There are some finely drawn passages in this story, which is why it becomes doubly disappointing when Taseer fails to build on the potential that is evident. In a series of cringe-inducing descriptions, Rehan refers to ‘that sweet, musty servants’ smell’; notes that Kalyan ‘spoke now like a servant, playing up his stupidity’. By the time Rehan says ‘But servants were often like this’, I suspected I had strayed into a kitty party where the chief entertainment was moaning about the household help or lack thereof.
The story ends inconclusively, just before the investigation is finished. Clearly, Rehan has lost interest in the people involved and is more concerned with his own views on privilege and responsibility, without having to demonstrate one jot of the latter quality. Some measure of self-awareness remains, with Taseer having Rehan say, ‘Complicity...was, in a sense, the most untraceable of the great evils. [...] I, with my palate still sensitive, found its taste new and strong, but my response, arising out of habit, was weak and familiar’.

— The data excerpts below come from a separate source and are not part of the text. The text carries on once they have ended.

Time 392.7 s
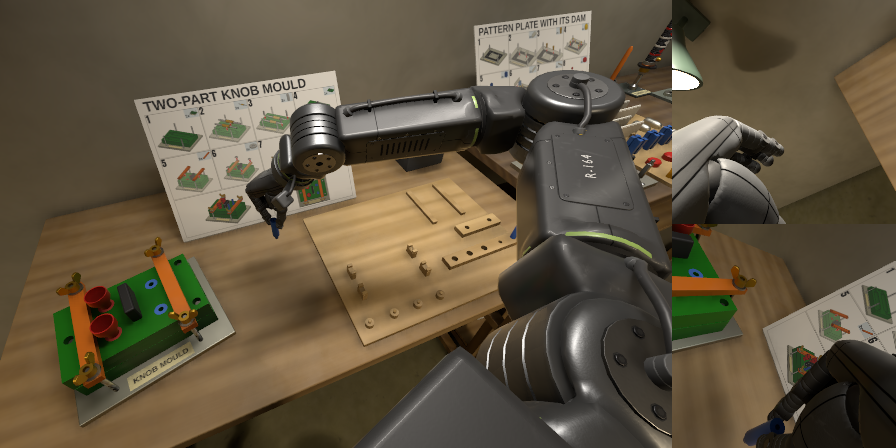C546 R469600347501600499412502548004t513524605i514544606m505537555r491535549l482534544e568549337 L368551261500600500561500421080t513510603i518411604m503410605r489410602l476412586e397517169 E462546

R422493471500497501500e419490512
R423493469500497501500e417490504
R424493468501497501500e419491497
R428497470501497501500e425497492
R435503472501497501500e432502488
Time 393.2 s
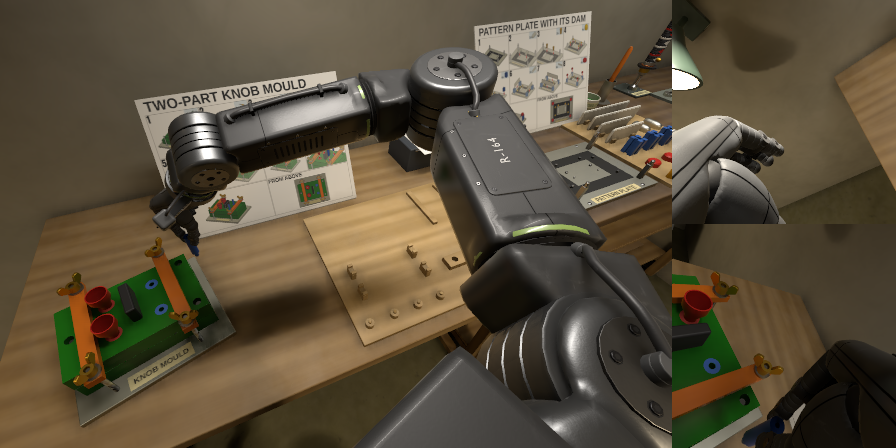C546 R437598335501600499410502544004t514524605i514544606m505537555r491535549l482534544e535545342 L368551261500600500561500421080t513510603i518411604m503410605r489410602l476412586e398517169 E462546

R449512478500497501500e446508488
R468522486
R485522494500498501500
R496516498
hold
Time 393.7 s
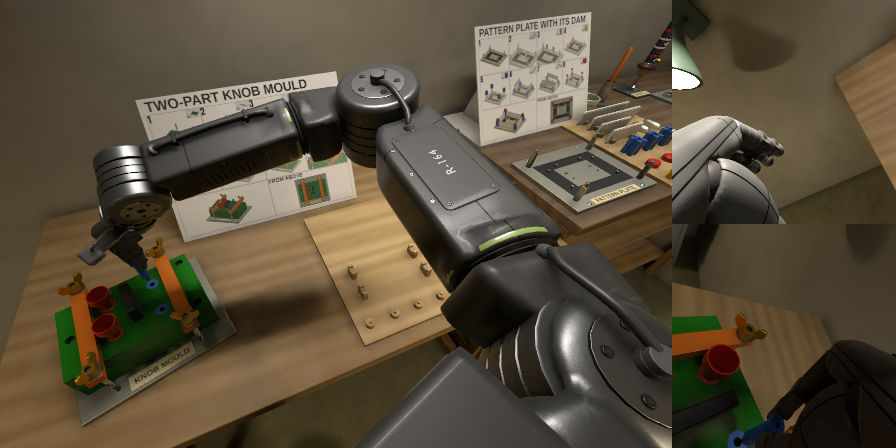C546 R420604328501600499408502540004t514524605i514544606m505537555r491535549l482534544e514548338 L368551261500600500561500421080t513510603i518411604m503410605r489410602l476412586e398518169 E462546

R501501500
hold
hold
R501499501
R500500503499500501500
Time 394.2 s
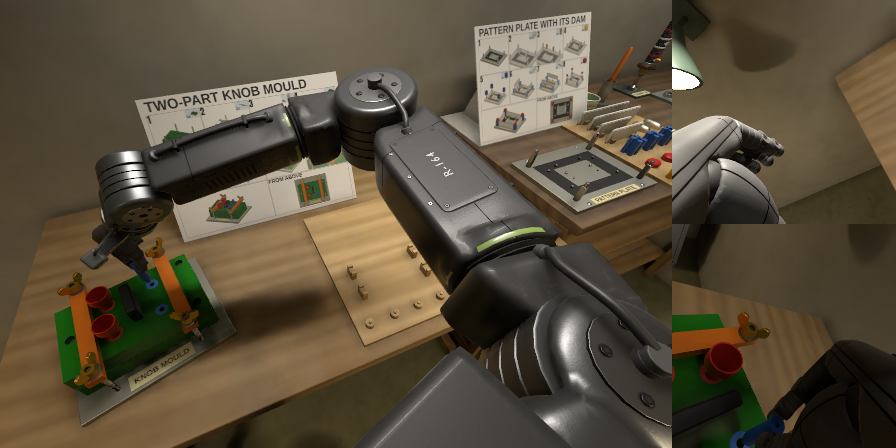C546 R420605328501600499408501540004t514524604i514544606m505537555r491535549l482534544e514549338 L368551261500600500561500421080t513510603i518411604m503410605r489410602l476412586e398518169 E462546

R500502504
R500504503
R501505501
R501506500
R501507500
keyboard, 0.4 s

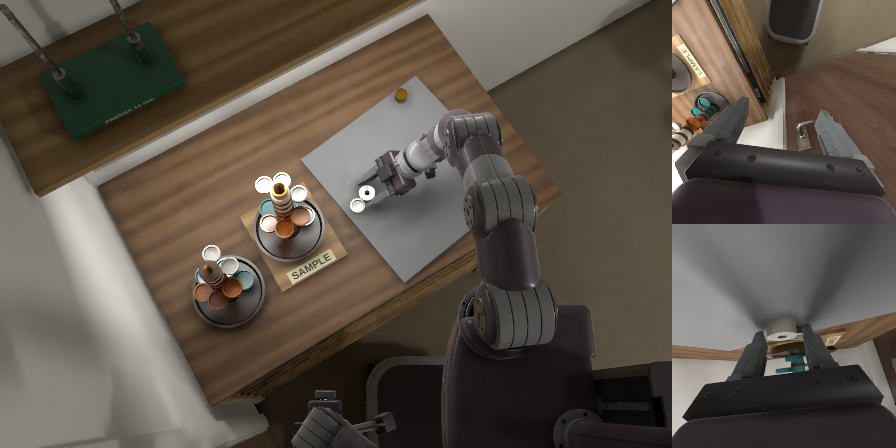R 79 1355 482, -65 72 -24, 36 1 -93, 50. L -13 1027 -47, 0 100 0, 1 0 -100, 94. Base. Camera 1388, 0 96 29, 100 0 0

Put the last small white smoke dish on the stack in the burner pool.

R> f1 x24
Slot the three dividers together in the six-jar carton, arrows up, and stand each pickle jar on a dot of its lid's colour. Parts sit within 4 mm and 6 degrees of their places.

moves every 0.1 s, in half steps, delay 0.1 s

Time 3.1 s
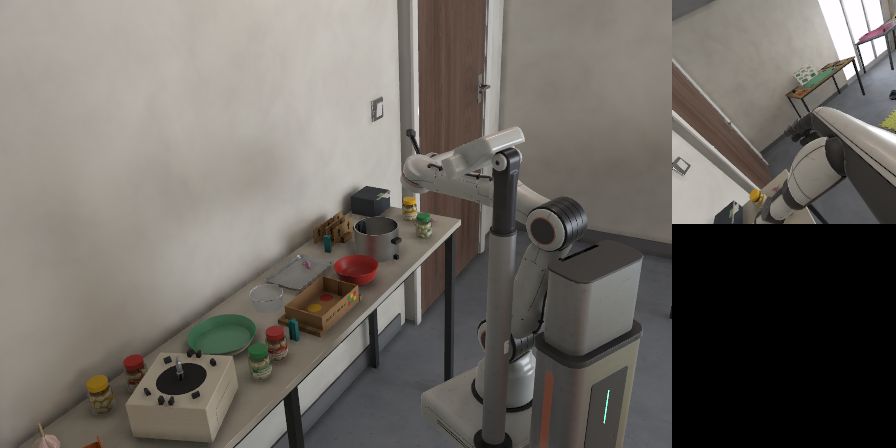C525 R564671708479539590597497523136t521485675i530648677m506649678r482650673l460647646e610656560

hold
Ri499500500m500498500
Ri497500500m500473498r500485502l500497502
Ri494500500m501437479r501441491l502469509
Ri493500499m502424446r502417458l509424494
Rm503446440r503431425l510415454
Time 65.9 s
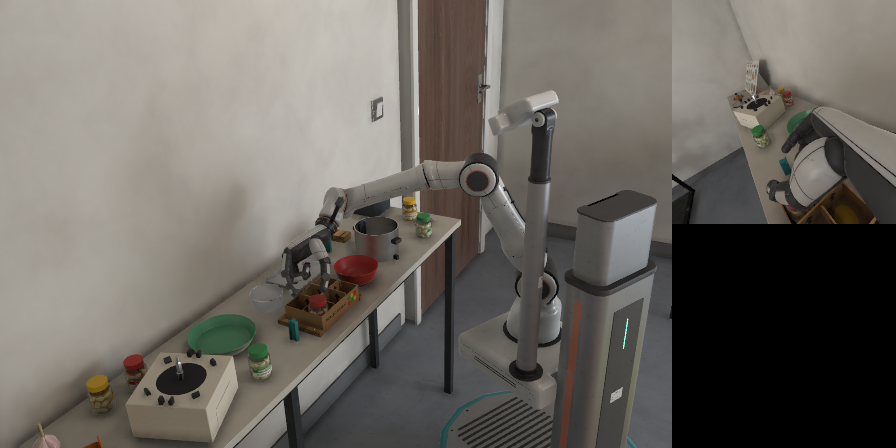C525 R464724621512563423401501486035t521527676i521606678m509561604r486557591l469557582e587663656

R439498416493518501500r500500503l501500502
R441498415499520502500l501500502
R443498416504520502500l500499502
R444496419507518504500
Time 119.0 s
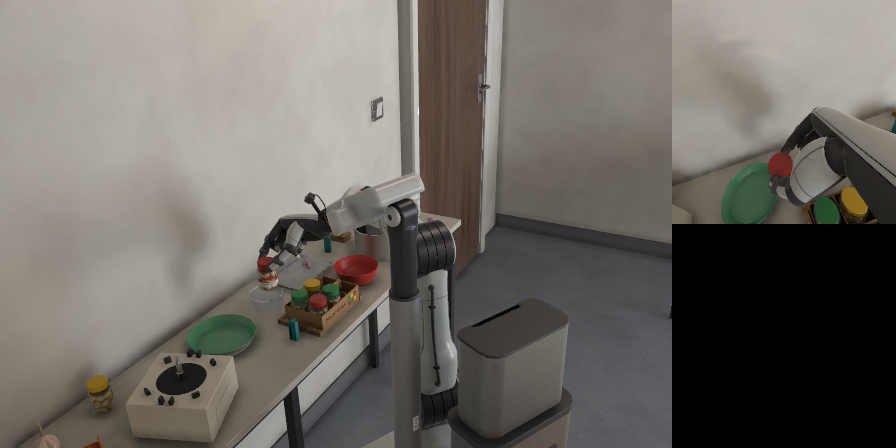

In other words, dear reader, he ran away.
This is the great failing of the book: that at the precise moment when things get interesting and people and relationships are seen to be complex, the narrator runs away and flays himself for it. In other words, nothing is more interesting to the narrator than the workings of his own mind, and if the reader should happen to disagree, tough.
In the last story, Rehan crosses the border and goes to meet his father and his other family – most especially Isphandiyar, the half-brother who has a troubled relationship with their father. Here is an opportunity for Rehan to play the negatively-capable narrator – say Carraway to Isffy’s Gatsby – but he doesn’t, because Taseer cannot bring himself to acknowledge that other people might yield a better narrative harvest than Rehan.
One would have wanted to know more about the country Rehan is visiting but like so much else in the book, the really interesting details are absent and just out of reach: the sea in Port bin Qasim (Karachi), the faces of the protesters who are smashing shop signs while the brothers sit in a restaurant sipping drinks, even their father.
Taseer is often praised for his skills as a writer, and I must admit to being slightly puzzled. There are some nice observations, and turns of phrase that are more than competent, but one is as likely to find sentence constructions that are plain bizarre. But beyond the slippages in language, it is Taseer’s repetitiveness that is disappointing. Someone like Larkin could have worked within a narrow range to great effect, but Taseer doesn’t have a fraction of Larkin’s skills or insight.
Towards the end of the second story, Taseer says, ‘The door was open. A crack of light cleaved the massage room in half. They stood for a moment that way as long shadows and little people.’ But this is Noon, a time of harsh, flattening light: it ought to have had fewer shadows and bigger people.